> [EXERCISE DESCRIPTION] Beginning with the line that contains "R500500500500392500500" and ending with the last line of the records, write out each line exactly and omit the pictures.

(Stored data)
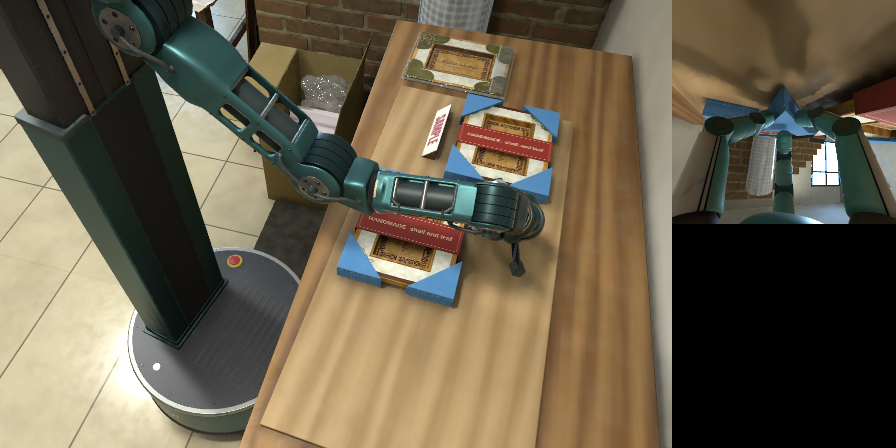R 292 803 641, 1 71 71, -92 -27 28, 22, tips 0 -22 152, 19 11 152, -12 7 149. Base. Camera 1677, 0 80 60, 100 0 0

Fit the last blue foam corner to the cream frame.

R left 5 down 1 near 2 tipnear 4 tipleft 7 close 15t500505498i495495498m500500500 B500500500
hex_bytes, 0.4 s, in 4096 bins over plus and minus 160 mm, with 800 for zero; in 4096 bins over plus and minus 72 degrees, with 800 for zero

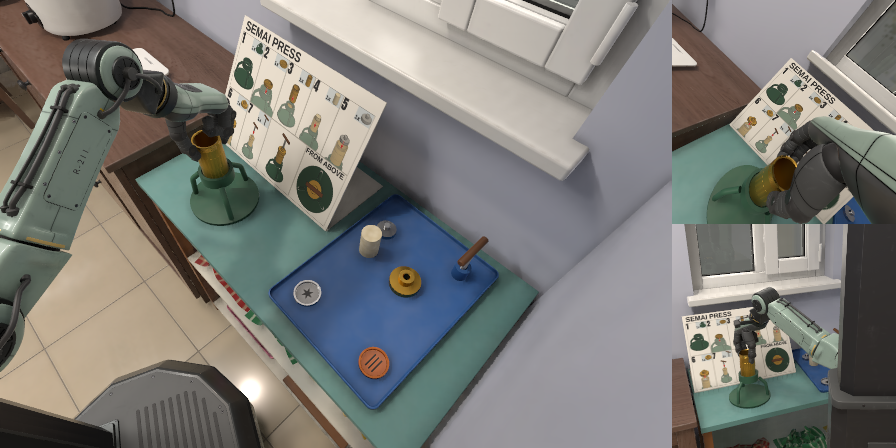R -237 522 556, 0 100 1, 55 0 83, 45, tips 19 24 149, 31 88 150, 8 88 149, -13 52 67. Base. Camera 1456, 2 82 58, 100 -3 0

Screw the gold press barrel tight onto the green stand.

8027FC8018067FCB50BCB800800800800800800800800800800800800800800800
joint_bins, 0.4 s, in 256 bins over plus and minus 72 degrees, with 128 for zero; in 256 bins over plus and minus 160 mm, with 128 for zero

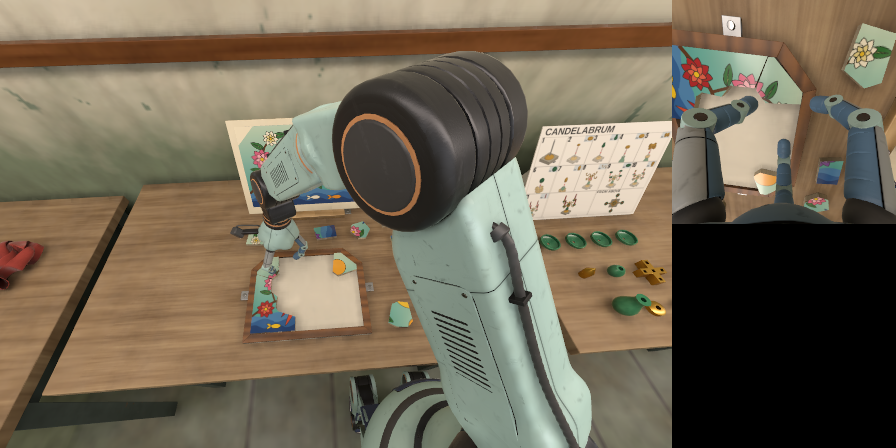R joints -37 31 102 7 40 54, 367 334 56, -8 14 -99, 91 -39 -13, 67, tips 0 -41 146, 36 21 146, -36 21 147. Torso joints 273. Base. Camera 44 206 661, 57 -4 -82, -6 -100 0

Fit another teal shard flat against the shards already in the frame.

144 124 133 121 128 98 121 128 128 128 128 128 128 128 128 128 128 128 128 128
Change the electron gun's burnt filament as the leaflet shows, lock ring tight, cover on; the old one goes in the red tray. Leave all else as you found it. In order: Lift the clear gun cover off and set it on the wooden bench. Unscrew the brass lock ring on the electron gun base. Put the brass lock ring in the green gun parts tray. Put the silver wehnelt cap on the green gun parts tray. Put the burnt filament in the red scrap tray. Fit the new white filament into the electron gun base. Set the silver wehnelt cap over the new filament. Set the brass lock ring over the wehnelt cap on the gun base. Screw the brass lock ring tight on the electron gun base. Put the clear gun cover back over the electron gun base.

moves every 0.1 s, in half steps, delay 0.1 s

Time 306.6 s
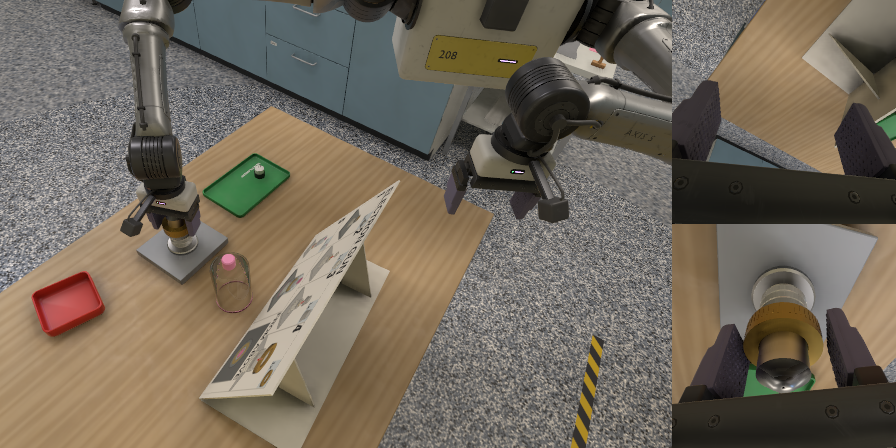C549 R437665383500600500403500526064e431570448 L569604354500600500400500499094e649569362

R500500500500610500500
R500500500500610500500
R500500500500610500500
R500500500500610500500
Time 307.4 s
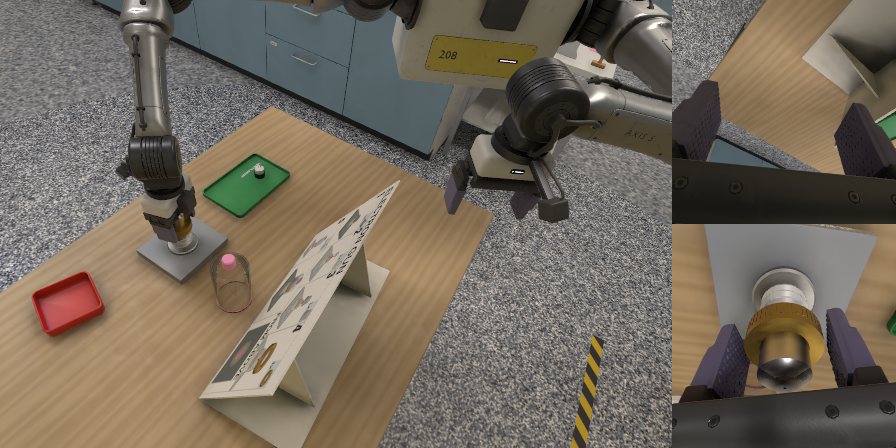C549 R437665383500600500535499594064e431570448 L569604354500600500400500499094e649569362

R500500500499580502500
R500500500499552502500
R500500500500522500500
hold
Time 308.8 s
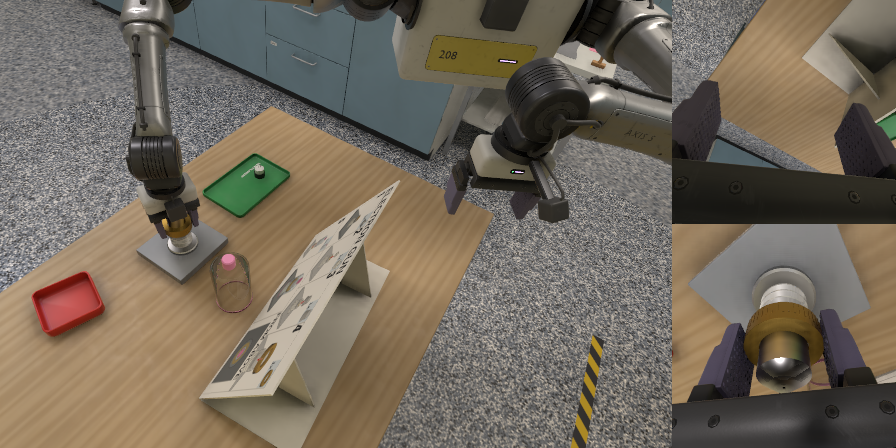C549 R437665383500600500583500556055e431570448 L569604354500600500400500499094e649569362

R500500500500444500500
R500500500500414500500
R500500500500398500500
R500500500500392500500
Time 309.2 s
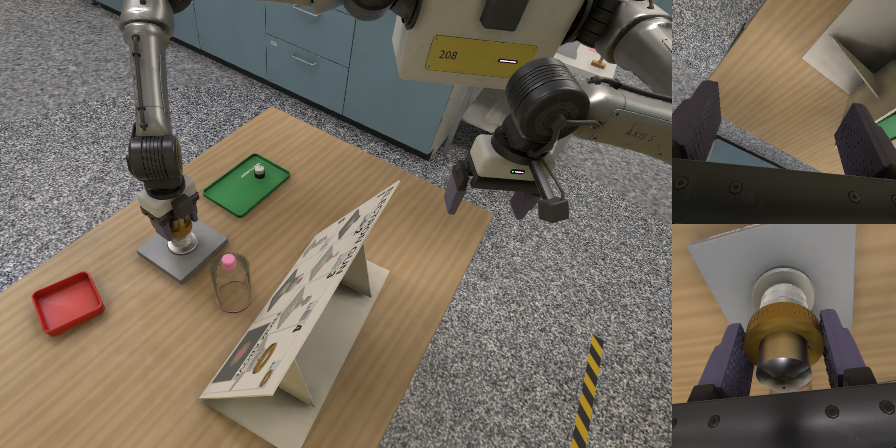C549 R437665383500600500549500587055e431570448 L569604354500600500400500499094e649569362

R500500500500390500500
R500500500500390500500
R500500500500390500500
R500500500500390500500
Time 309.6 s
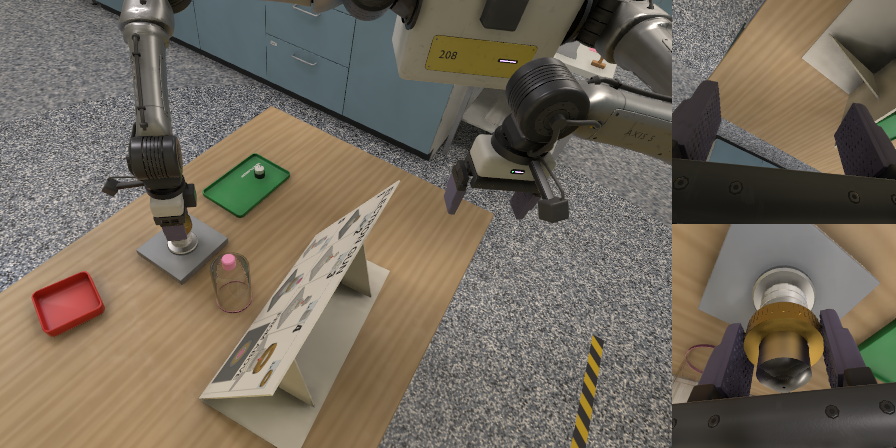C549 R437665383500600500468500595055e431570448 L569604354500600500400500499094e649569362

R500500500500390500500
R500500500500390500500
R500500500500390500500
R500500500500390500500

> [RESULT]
R500500500500392500500
Time 309.2 s
C549 R437665383500600500549500587055e431570448 L569604354500600500400500499094e649569362

R500500500500390500500
R500500500500390500500
R500500500500390500500
R500500500500390500500
Time 309.6 s
C549 R437665383500600500468500595055e431570448 L569604354500600500400500499094e649569362

R500500500500390500500
R500500500500390500500
R500500500500390500500
R500500500500390500500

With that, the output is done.